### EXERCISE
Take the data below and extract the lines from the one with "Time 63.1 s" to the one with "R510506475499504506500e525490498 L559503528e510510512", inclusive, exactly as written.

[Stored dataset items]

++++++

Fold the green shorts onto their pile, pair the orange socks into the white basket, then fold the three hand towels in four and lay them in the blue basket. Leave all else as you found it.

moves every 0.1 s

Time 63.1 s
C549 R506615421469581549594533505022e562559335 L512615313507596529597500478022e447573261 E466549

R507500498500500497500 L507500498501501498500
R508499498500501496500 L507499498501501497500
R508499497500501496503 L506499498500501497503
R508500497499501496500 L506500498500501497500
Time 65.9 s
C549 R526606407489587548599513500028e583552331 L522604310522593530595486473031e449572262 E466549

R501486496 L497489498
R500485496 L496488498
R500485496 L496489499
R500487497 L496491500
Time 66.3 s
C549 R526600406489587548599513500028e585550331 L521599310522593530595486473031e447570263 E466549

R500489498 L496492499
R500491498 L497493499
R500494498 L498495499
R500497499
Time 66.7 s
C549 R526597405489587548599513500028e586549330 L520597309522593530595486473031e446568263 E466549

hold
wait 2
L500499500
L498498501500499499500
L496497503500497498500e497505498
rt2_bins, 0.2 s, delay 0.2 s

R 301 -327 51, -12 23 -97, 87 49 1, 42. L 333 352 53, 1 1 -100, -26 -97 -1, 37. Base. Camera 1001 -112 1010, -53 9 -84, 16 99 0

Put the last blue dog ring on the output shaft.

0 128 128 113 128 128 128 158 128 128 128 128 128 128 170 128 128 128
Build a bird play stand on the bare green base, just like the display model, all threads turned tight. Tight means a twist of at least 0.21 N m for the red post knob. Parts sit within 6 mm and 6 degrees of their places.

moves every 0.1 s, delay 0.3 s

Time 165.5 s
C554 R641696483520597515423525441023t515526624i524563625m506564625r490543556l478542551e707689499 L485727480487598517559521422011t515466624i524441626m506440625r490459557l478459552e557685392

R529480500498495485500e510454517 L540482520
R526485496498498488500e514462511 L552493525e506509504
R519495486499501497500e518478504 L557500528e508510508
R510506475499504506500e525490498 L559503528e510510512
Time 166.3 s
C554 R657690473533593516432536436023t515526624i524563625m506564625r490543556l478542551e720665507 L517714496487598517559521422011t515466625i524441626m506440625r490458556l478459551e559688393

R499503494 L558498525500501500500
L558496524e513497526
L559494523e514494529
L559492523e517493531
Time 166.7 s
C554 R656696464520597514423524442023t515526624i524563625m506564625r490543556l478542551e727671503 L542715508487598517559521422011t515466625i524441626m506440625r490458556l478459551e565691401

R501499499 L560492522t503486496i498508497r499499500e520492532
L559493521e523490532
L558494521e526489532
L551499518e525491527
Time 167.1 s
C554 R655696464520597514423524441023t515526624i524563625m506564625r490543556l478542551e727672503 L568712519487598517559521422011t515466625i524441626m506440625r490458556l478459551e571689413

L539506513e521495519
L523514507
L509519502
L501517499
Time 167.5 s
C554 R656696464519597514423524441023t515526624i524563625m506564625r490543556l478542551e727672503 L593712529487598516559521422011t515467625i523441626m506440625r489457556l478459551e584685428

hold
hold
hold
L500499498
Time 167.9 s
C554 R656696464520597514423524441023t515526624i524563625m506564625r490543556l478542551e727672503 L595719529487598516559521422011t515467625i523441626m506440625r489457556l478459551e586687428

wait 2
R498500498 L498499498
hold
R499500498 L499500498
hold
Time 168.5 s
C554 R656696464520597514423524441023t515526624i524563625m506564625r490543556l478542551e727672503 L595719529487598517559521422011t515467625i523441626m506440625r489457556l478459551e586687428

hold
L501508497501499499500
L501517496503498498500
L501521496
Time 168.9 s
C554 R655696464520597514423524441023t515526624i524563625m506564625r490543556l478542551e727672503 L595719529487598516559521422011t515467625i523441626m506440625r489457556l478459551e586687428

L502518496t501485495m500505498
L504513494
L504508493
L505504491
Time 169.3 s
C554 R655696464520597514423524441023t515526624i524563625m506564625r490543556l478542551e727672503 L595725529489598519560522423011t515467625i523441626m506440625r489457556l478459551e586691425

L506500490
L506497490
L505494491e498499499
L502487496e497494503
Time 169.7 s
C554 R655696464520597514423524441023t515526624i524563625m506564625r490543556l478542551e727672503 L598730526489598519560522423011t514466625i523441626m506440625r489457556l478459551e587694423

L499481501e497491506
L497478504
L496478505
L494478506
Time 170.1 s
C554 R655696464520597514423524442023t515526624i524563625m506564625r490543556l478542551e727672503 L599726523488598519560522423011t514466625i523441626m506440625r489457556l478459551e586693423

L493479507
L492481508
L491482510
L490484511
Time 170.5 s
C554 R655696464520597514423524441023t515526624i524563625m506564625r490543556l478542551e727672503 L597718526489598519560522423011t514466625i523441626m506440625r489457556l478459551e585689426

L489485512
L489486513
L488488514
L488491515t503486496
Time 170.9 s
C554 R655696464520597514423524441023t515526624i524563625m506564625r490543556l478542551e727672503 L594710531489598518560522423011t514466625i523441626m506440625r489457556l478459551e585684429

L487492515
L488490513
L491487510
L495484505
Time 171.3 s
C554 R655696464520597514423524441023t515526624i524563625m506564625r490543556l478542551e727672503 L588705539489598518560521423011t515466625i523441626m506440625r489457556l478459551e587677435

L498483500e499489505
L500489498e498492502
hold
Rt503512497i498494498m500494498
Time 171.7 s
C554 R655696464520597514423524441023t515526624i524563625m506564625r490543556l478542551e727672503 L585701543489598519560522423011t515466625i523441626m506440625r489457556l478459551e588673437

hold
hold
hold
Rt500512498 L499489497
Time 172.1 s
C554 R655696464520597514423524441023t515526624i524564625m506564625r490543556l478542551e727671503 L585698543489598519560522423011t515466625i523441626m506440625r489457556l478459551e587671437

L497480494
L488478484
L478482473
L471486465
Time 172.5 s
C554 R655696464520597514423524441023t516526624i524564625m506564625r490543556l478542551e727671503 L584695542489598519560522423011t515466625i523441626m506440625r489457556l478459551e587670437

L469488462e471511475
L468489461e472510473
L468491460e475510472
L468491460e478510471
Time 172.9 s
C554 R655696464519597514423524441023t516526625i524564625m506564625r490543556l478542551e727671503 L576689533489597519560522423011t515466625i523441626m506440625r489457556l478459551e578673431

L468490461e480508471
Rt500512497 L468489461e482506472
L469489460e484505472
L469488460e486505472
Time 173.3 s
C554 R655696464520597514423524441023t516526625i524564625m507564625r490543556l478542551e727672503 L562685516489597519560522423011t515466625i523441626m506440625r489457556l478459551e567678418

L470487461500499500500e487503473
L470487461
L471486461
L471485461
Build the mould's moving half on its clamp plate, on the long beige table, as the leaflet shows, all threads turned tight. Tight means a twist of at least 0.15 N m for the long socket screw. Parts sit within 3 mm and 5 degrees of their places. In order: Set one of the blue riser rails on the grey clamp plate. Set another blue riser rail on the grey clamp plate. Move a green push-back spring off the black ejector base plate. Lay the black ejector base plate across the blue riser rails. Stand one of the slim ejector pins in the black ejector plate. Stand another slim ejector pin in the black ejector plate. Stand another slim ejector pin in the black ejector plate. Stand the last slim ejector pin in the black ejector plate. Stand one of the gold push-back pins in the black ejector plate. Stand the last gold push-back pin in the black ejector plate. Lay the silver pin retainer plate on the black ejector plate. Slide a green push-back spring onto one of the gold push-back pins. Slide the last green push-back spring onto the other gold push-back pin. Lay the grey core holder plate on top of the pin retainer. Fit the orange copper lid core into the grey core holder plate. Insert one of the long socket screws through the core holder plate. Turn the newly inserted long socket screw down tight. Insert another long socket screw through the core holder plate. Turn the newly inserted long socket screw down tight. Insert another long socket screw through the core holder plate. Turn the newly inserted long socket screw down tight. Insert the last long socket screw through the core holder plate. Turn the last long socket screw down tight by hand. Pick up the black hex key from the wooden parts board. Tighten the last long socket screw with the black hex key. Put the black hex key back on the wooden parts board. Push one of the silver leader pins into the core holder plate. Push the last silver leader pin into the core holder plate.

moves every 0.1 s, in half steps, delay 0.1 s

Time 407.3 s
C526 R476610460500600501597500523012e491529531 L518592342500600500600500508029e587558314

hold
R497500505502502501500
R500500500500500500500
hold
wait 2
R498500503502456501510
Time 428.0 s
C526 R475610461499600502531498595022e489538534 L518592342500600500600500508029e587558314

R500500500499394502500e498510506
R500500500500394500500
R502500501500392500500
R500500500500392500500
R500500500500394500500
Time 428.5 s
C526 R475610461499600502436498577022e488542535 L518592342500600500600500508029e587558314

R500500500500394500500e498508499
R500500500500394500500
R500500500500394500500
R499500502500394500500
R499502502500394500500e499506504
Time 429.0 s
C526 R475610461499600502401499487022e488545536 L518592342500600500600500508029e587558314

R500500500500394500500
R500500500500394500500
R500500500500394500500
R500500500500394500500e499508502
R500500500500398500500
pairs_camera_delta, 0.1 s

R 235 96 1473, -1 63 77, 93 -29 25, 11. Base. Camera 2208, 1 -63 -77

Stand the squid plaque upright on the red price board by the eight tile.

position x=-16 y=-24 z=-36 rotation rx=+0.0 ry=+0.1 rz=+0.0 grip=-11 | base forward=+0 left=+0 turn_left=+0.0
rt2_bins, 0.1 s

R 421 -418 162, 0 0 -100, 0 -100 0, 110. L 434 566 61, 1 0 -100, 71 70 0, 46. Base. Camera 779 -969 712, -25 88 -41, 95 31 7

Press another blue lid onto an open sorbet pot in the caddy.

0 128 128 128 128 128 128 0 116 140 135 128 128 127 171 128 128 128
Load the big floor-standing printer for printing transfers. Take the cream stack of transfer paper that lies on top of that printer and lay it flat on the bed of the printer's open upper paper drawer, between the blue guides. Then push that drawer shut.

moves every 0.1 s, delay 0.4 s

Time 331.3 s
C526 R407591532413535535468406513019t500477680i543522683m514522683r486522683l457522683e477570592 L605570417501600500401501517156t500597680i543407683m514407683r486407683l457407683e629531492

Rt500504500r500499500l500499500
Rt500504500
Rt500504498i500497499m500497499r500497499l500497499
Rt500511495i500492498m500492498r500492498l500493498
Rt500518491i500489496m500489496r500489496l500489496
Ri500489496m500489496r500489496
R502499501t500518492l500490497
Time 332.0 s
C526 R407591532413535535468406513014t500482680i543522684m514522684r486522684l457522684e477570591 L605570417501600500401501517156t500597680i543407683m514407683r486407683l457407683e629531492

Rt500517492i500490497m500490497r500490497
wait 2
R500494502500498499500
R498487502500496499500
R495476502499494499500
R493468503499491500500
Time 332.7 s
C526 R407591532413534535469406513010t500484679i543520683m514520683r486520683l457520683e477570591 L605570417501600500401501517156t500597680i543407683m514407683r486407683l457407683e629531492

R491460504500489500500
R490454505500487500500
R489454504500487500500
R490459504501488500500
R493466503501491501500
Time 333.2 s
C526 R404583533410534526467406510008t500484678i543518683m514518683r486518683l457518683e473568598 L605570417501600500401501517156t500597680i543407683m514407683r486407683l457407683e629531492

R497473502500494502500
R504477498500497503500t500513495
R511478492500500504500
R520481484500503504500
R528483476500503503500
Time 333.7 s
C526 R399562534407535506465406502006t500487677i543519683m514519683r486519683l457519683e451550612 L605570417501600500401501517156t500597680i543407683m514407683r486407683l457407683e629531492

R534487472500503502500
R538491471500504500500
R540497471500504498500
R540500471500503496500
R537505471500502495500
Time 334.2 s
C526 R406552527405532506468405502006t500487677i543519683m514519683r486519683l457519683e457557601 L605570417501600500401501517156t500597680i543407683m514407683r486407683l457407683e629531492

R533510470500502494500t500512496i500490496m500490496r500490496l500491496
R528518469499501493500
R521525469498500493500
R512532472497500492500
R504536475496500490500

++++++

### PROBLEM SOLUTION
Time 63.1 s
C549 R506615421469581549594533505022e562559335 L512615313507596529597500478022e447573261 E466549

R507500498500500497500 L507500498501501498500
R508499498500501496500 L507499498501501497500
R508499497500501496503 L506499498500501497503
R508500497499501496500 L506500498500501497500
Time 65.9 s
C549 R526606407489587548599513500028e583552331 L522604310522593530595486473031e449572262 E466549

R501486496 L497489498
R500485496 L496488498
R500485496 L496489499
R500487497 L496491500
Time 66.3 s
C549 R526600406489587548599513500028e585550331 L521599310522593530595486473031e447570263 E466549

R500489498 L496492499
R500491498 L497493499
R500494498 L498495499
R500497499
Time 66.7 s
C549 R526597405489587548599513500028e586549330 L520597309522593530595486473031e446568263 E466549

hold
wait 2
L500499500
L498498501500499499500
L496497503500497498500e497505498
rt2_bins, 0.2 s, delay 0.2 s

R 301 -327 51, -12 23 -97, 87 49 1, 42. L 333 352 53, 1 1 -100, -26 -97 -1, 37. Base. Camera 1001 -112 1010, -53 9 -84, 16 99 0

Put the last blue dog ring on the output shaft.

0 128 128 113 128 128 128 158 128 128 128 128 128 128 170 128 128 128
Build a bird play stand on the bare green base, just like the display model, all threads turned tight. Tight means a twist of at least 0.21 N m for the red post knob. Parts sit within 6 mm and 6 degrees of their places.

moves every 0.1 s, delay 0.3 s

Time 165.5 s
C554 R641696483520597515423525441023t515526624i524563625m506564625r490543556l478542551e707689499 L485727480487598517559521422011t515466624i524441626m506440625r490459557l478459552e557685392

R529480500498495485500e510454517 L540482520
R526485496498498488500e514462511 L552493525e506509504
R519495486499501497500e518478504 L557500528e508510508
R510506475499504506500e525490498 L559503528e510510512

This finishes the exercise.